Ralph Renick - Retirement

Retirement

During the majority of his tenure at WTVJ, Renick reported directly to Mitchell Wolfson. He was, in fact, believed to be the only news director in local American television news to report direct to a station owner rather than a station's general manager. As a result, Renick had unprecedented authority before Wolfson's death.

After the acquisition, KKR began to structure WTVJ's newsroom differently in the more traditional way of the 1980s with multiple persons in management, and slowly stripped Renick of that authority, making it uncomfortable for him to continue within his unique role as the station's top anchor, editorialist, news director,and Vice President for News.
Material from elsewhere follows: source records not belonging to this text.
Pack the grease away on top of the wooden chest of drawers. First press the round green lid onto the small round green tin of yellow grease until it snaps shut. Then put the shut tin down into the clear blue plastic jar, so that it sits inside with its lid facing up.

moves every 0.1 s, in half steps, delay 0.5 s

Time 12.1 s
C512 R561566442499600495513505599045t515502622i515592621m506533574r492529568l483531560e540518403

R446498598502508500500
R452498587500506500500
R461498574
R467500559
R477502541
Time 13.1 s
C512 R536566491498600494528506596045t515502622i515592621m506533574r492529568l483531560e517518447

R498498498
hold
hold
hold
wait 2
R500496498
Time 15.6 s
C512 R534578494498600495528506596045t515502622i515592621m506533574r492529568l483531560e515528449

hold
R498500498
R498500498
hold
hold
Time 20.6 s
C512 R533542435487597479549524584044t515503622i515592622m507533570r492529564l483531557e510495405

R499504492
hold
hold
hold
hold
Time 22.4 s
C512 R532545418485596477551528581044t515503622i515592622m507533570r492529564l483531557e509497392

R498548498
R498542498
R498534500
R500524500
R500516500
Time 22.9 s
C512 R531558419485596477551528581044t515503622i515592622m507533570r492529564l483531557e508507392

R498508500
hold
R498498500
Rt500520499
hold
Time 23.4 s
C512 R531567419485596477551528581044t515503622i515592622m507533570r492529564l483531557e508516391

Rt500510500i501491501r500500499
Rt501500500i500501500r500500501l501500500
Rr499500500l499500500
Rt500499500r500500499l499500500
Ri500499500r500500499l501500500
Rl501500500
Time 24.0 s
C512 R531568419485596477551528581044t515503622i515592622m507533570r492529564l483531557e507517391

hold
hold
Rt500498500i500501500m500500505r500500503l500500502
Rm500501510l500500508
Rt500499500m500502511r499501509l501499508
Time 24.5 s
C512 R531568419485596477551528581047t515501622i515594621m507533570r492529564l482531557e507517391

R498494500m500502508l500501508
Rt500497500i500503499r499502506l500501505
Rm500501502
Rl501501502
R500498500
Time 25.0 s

As a result, Renick made the preemtive decision to resign on his terms rather than be forced out by KKR.

In March 1985, Renick appeared for the last time on WTVJ, telling his audience "It is my decision, effective tonight, to step down as vice president and news director of WTVJ, and also relinquish my duties as newscaster/editorialist on this program." At the time, he did not announce what his plans were. He simply told viewers "I thank you for being the most supportive TV news audience anyone could ever hope to have." He ended his run on the station with his traditional sign-off, "Good night and may the good news be yours," but then added these three words: "... and hopefully mine."

Within six weeks, Renick announced he would be a candidate in the 1986 race for Governor as a Democrat. He spent $100,000 of his own money on his failed gubernatorial bid before quitting the race after six months.

In 1988, Renick returned to the air once again, after signing a multi-year contract with WCIX Channel 6 (now WFOR) to do a nightly commentary called "The Ralph Renick Report." As his health began to fail, Renick officially retired in September 1990.